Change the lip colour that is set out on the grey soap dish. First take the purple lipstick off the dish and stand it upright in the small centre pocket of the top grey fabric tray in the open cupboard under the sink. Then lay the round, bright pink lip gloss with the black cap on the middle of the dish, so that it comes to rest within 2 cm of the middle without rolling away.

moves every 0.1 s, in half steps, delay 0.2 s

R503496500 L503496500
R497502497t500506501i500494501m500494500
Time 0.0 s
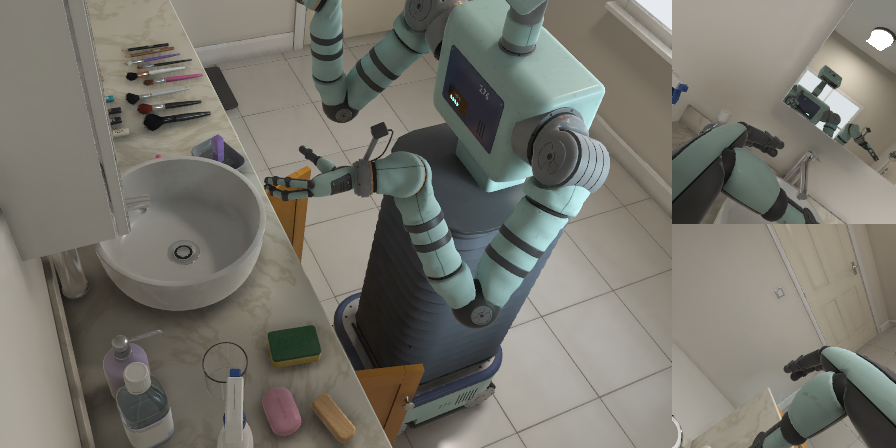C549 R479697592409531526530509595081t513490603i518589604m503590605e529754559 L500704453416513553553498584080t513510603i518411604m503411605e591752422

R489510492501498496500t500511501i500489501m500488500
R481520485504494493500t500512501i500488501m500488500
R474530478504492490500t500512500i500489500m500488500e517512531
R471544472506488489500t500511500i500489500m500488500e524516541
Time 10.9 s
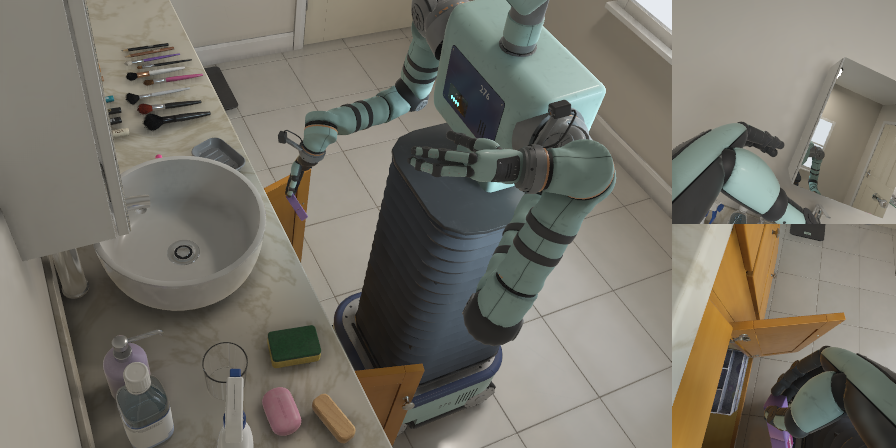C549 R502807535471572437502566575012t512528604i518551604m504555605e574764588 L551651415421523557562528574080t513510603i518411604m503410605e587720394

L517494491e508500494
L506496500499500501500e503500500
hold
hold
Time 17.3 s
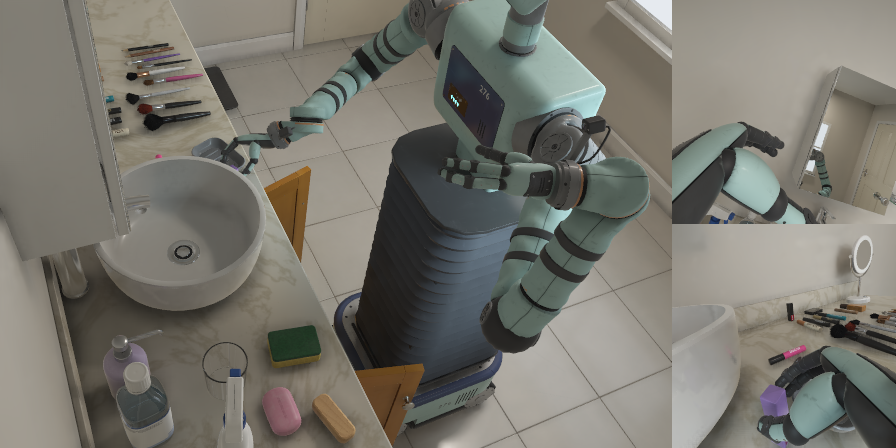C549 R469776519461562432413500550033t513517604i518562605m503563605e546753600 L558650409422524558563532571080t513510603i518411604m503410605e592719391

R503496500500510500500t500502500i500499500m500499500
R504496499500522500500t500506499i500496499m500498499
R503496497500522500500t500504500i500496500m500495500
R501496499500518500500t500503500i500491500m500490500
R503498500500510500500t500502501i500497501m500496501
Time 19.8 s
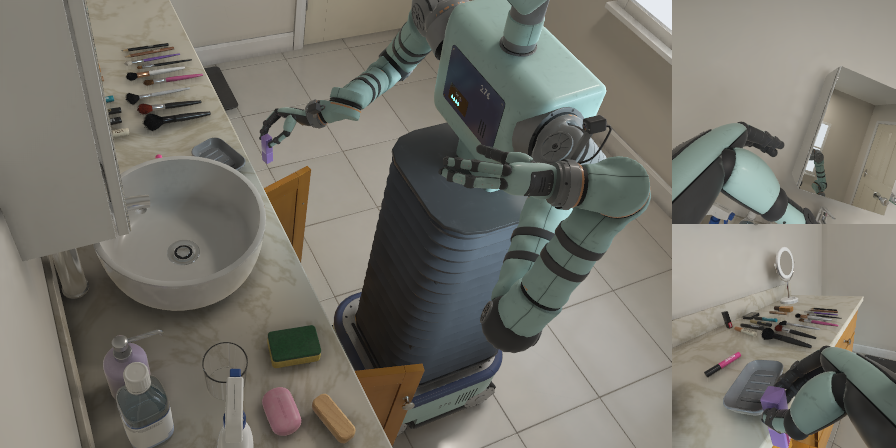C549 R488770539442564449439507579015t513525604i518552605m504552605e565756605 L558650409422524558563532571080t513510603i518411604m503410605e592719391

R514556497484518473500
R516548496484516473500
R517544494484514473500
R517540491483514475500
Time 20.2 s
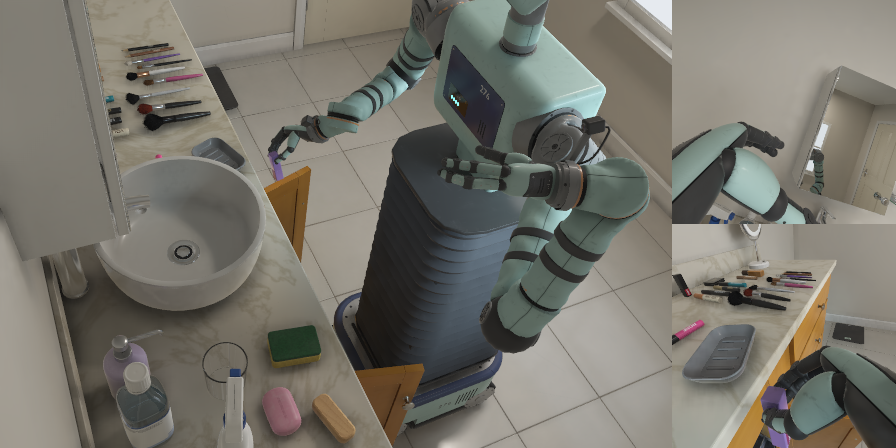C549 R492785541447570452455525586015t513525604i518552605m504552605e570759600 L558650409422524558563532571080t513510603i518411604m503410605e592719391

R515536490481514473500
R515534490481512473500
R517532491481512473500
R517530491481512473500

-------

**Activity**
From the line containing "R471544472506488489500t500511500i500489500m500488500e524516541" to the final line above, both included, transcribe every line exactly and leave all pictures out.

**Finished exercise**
R471544472506488489500t500511500i500489500m500488500e524516541
Time 10.9 s
C549 R502807535471572437502566575012t512528604i518551604m504555605e574764588 L551651415421523557562528574080t513510603i518411604m503410605e587720394

L517494491e508500494
L506496500499500501500e503500500
hold
hold
Time 17.3 s
C549 R469776519461562432413500550033t513517604i518562605m503563605e546753600 L558650409422524558563532571080t513510603i518411604m503410605e592719391

R503496500500510500500t500502500i500499500m500499500
R504496499500522500500t500506499i500496499m500498499
R503496497500522500500t500504500i500496500m500495500
R501496499500518500500t500503500i500491500m500490500
R503498500500510500500t500502501i500497501m500496501
Time 19.8 s
C549 R488770539442564449439507579015t513525604i518552605m504552605e565756605 L558650409422524558563532571080t513510603i518411604m503410605e592719391

R514556497484518473500
R516548496484516473500
R517544494484514473500
R517540491483514475500
Time 20.2 s
C549 R492785541447570452455525586015t513525604i518552605m504552605e570759600 L558650409422524558563532571080t513510603i518411604m503410605e592719391

R515536490481514473500
R515534490481512473500
R517532491481512473500
R517530491481512473500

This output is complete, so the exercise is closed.